For fully outbound companies (Global Team, Global Assets), it is theoretically still feasible but requires segmentation, including physical and legal separation, such as:

  • Personnel separation: Core teams and private key controllers cannot be in mainland China.
  • Asset separation: Underlying assets must be overseas (e.g., US bonds, overseas real estate), not domestic assets.
  • Market separation: Strict KYC, use technical means to block mainland IPs, and avoid any Chinese-language promotion.

Conclusion and Outlook: Returning to the “Original” Path from the “Frenzy” — The Hong Kong Route

Looking back at 2025, Hong Kong’s RWA market experienced an almost brutal stress test. From the initial widespread attention at Project Ensemble, to the mid-year frenzy of capital inflows, and finally to the freezing and restructuring triggered by tightened mainland regulation at year-end, this process, though painful, completed a deep reshuffle of the market.
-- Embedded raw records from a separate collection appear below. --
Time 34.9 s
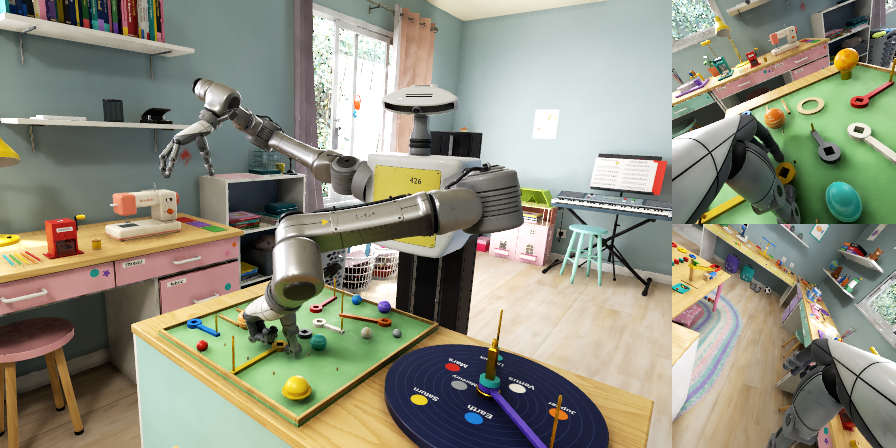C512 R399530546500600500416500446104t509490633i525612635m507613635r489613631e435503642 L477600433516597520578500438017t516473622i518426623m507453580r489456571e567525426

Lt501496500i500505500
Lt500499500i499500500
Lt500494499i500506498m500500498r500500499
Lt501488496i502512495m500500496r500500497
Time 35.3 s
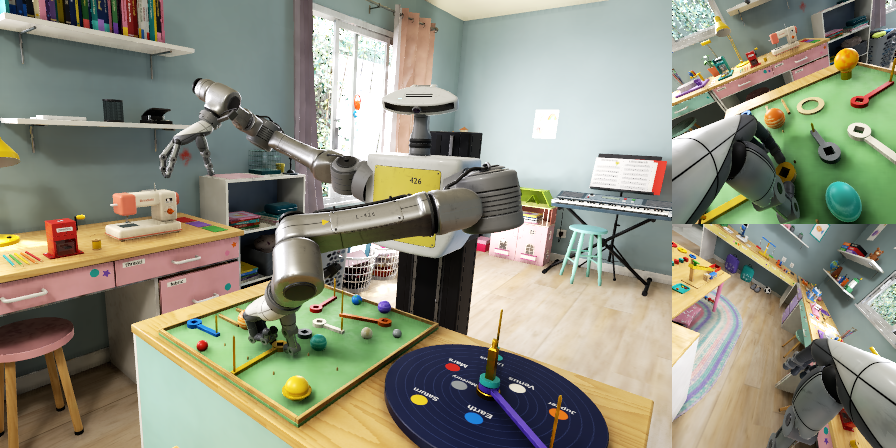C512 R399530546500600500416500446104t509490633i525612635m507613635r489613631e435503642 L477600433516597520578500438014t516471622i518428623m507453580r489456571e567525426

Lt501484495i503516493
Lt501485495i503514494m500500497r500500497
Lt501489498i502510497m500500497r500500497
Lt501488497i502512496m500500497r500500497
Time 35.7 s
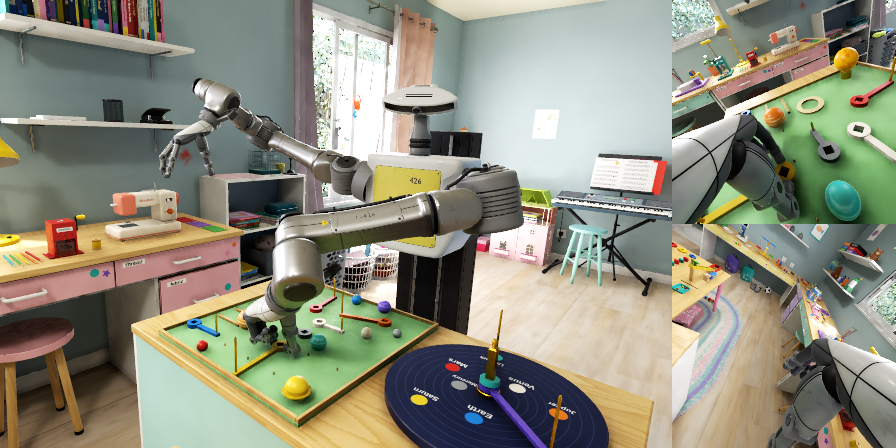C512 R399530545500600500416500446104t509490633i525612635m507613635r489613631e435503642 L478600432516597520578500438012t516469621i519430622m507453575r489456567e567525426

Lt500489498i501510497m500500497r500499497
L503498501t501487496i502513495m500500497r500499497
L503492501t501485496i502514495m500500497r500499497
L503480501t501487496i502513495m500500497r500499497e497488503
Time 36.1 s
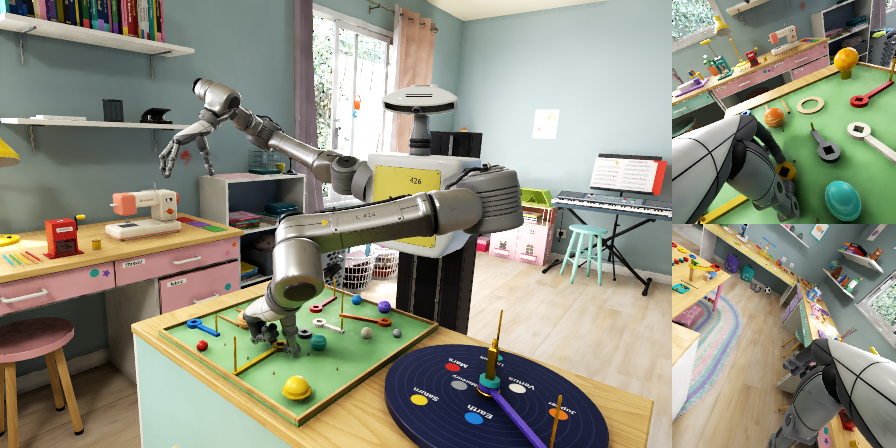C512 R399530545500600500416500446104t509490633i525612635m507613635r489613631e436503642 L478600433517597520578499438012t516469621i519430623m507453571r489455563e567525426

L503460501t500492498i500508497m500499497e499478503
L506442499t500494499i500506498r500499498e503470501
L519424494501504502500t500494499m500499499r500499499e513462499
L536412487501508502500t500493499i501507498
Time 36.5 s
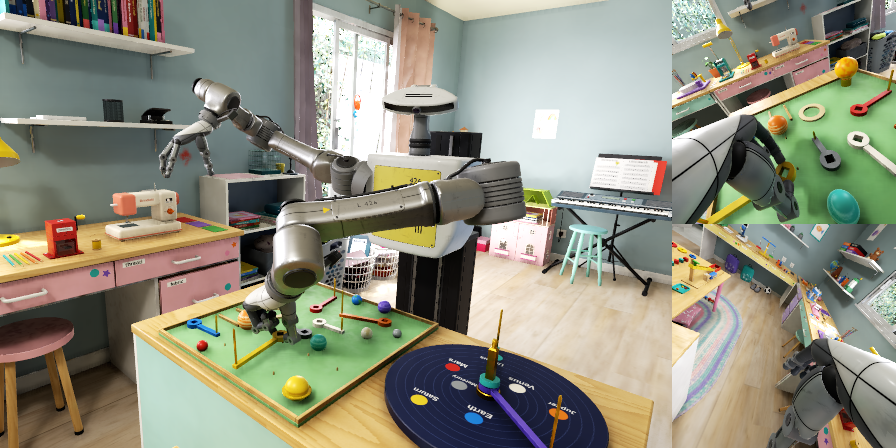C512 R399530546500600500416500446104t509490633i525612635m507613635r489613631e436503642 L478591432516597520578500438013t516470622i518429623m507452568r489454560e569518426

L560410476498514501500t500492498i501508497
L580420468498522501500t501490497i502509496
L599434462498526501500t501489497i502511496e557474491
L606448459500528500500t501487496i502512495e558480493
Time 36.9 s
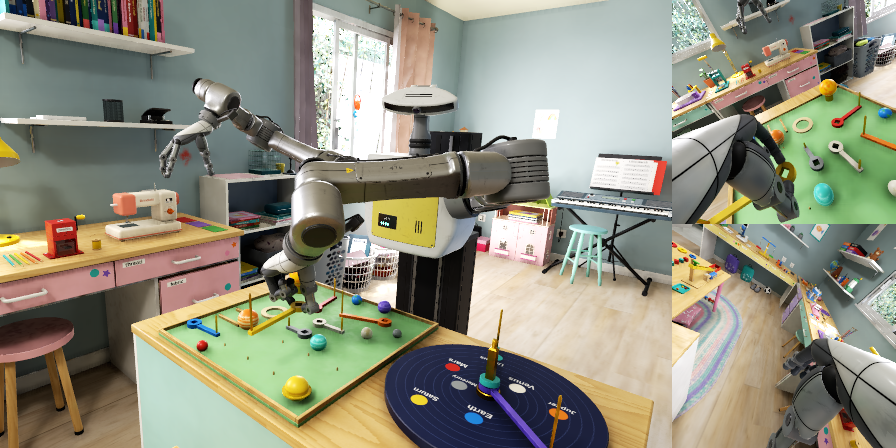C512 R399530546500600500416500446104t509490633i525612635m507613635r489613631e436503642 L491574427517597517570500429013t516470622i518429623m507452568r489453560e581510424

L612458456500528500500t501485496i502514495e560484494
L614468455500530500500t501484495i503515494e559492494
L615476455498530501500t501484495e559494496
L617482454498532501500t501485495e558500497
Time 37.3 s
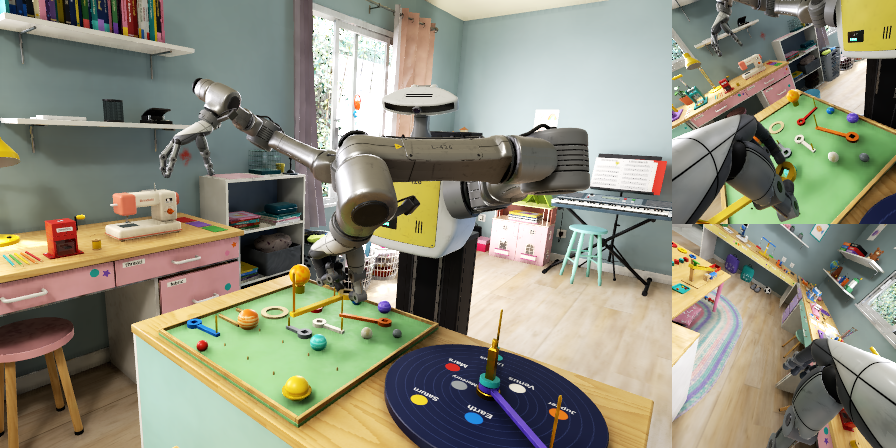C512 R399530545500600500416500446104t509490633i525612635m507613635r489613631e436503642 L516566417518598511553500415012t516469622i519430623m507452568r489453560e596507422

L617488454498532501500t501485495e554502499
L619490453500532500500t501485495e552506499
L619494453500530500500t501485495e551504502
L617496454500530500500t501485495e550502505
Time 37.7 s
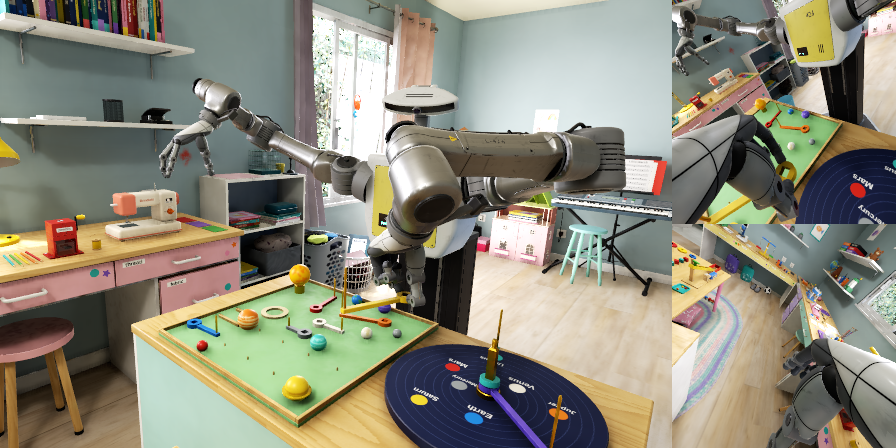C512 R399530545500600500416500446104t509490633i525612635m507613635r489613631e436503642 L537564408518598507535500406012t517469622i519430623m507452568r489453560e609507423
After the big waves, the speculators who swam naked retreated, leaving behind the seven pillars we analyzed in depth:

  • HashKey and OSL maintained the bottom line of compliant trading and custody, becoming Hong Kong Web3’s “utilities”;
  • Star Road and Asseto proved the feasibility of traditional conglomerates revitalizing existing assets through RWA;
  • FireX demonstrated Hong Kong’s unique ability to connect real industries (hashpower/energy) with digital finance;
  • Mantra and AlloyX provided essential underlying public chains and DeFi liquidity aggregation.

Looking ahead to 2026, three major trends are expected in Hong Kong’s RWA market:

  1. “Internal cycle” shifting to “External cycle”: As mainland capital channels tighten, Hong Kong will fully abandon the “helping mainland capital go abroad” gray area. Future growth will mainly come from “Global assets, Hong Kong distribution,” i.e., packaging US bonds, Dubai real estate (like Mantra), or global hashpower (like FireX) for institutional investors in Southeast Asia, Middle East, and Japan/Korea. Hong Kong will become a true “Offshore Financial Router.”

  2. The boundary between RWA and DeFi dissolves (CeDeFi): Pure “asset on-chain” is no longer profitable. The next phase’s core competition is “composability.” We will see more aggregators like AlloyX, using tokenized funds issued by Star Road as collateral to generate stablecoins or leverage on-chain. Compliant CeFi assets will become the best “Lego blocks” for DeFi protocols.

  3. Stablecoins as the ultimate battlefield for RWA: All RWA transactions and settlements ultimately point to currency. With the implementation of Hong Kong stablecoin regulations, “Interest-bearing stablecoins” (backed by RWA assets) will become the largest RWA single product. Whoever masters the issuance scenarios of RWA (e.g., FireX’s mining yield settlement, Asseto’s real estate rent distribution) will control the minting of HKD/USD stablecoins.

The story of Hong Kong RWA is not over; it has only just passed the “grassroots entrepreneurship” chapter and entered the “institutional game” phase. In this new stage, compliance is no longer a burden but the greatest asset; technology is no longer a gimmick but a carrier of credit. Hong Kong, a city constantly evolving through crises, is redefining its role as a financial hub in the digital age.